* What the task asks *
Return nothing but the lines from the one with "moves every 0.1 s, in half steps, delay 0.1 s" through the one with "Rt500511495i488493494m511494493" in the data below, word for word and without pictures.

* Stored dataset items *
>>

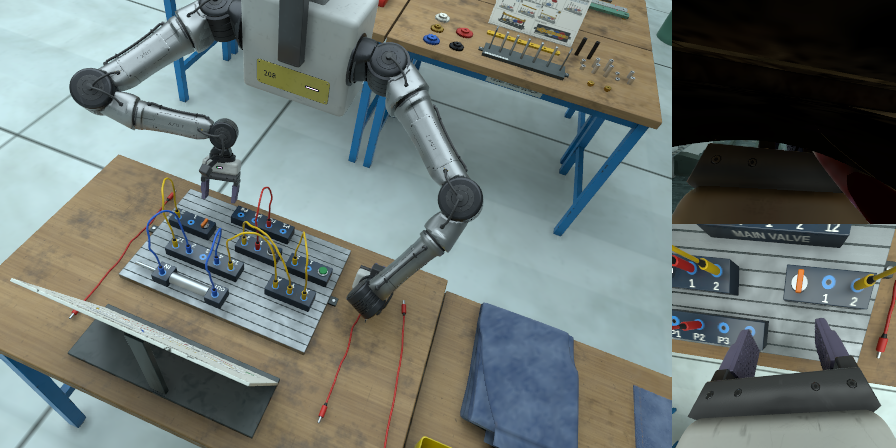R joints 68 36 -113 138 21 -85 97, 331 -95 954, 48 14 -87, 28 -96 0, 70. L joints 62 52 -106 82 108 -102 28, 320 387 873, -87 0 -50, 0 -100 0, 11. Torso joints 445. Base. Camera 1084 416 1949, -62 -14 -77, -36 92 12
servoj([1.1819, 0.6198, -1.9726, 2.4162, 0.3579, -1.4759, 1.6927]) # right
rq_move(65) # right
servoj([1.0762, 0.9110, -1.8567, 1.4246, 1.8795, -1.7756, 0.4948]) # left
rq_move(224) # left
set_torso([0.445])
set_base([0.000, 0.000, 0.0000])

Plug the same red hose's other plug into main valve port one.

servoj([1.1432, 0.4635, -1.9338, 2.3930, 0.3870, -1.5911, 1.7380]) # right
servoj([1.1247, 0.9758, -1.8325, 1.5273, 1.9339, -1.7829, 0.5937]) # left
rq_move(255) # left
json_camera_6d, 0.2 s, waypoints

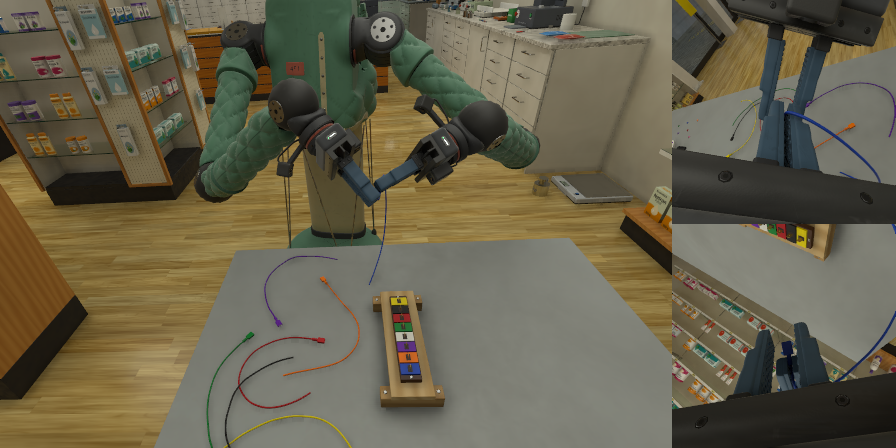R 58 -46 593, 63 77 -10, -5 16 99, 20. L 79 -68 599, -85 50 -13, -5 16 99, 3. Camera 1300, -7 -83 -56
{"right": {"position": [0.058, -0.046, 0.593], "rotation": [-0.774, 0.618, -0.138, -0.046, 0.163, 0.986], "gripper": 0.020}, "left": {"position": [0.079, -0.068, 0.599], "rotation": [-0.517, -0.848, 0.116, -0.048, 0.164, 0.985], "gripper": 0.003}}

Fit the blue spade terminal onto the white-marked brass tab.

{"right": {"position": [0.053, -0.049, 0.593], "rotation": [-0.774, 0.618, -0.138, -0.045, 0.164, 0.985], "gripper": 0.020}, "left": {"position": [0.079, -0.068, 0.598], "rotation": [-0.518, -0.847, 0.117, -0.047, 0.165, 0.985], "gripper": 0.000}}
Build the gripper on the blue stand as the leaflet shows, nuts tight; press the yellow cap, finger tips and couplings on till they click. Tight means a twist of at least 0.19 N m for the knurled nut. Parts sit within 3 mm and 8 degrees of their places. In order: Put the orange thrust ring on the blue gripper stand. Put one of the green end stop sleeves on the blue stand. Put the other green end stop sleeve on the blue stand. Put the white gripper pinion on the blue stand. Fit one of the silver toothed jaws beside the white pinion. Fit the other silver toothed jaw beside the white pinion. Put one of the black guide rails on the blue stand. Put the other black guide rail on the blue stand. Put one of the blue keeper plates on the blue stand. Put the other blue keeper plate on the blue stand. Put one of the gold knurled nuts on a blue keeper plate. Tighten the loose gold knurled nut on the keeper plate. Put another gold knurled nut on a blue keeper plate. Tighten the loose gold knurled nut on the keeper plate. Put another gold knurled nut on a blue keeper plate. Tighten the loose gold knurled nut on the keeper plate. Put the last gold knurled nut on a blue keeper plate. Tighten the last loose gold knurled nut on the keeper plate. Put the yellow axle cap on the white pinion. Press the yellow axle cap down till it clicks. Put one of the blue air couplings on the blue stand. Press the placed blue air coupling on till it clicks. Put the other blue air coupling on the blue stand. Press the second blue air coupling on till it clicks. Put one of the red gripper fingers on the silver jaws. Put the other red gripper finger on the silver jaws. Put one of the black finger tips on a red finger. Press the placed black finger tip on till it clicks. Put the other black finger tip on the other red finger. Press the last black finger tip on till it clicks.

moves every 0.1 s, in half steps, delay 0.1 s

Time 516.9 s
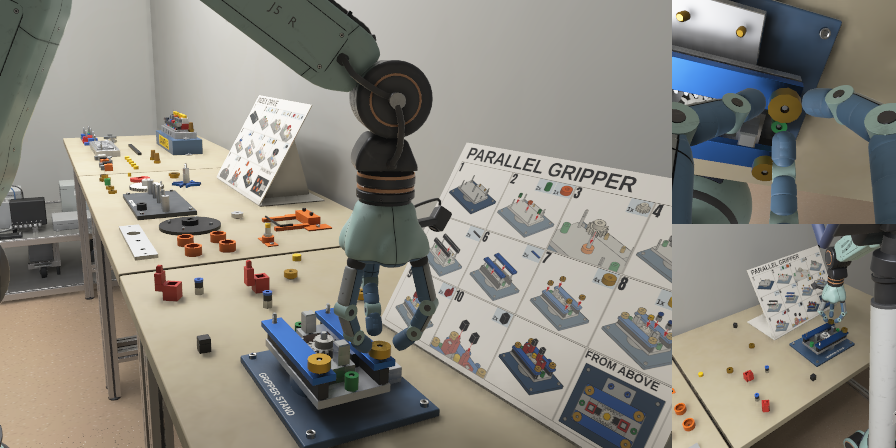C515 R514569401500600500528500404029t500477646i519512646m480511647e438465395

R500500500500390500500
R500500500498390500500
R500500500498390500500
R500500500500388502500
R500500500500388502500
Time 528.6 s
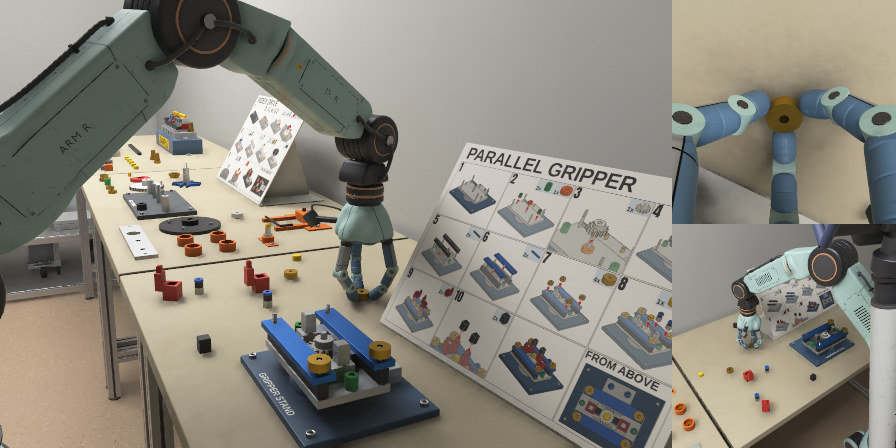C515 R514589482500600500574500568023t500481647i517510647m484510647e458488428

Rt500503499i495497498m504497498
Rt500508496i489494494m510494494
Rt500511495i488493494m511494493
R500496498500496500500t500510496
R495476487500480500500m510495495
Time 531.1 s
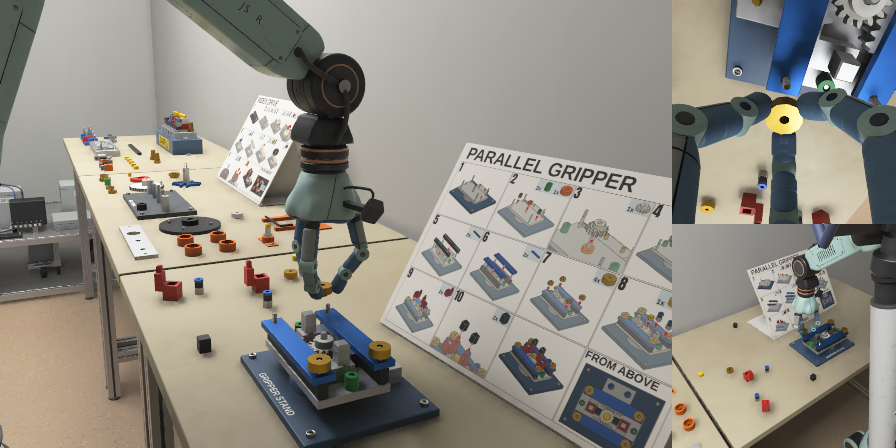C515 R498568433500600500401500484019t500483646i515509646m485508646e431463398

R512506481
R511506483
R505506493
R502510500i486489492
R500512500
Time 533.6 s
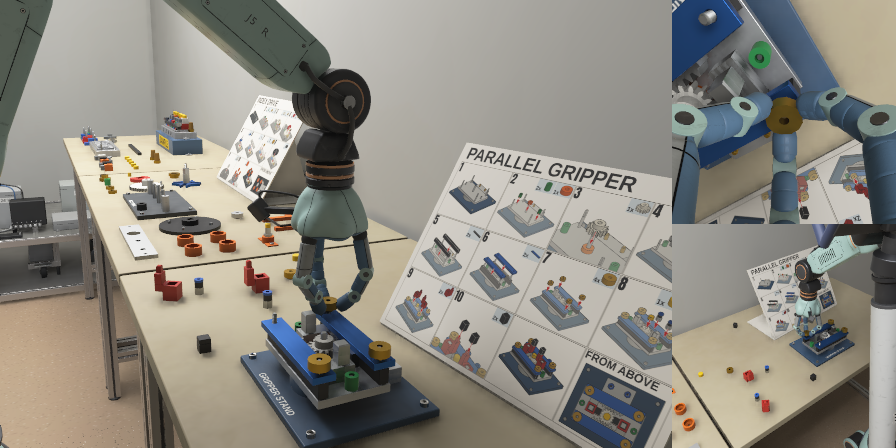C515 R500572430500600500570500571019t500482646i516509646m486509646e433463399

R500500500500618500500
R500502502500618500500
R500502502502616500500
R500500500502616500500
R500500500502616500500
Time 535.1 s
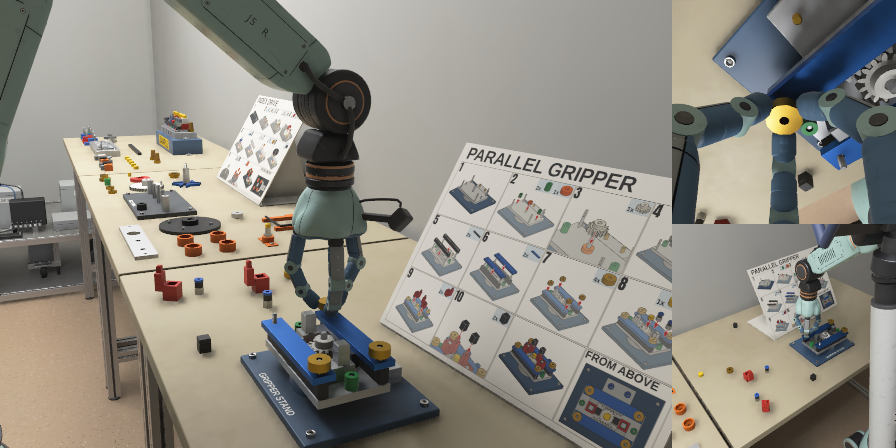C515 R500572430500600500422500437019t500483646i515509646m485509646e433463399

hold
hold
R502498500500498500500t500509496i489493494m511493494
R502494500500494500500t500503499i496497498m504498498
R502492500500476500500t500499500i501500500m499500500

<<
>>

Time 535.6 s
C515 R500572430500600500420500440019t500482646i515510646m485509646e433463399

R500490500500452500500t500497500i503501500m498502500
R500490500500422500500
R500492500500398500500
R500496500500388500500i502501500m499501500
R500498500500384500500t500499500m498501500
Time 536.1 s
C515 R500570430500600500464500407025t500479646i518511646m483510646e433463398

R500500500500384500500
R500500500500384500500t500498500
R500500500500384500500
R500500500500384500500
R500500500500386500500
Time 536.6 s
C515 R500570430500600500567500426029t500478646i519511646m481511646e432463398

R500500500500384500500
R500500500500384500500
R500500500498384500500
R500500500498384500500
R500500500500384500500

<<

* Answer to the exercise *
moves every 0.1 s, in half steps, delay 0.1 s

Time 516.9 s
C515 R514569401500600500528500404029t500477646i519512646m480511647e438465395

R500500500500390500500
R500500500498390500500
R500500500498390500500
R500500500500388502500
R500500500500388502500
Time 528.6 s
C515 R514589482500600500574500568023t500481647i517510647m484510647e458488428

Rt500503499i495497498m504497498
Rt500508496i489494494m510494494
Rt500511495i488493494m511494493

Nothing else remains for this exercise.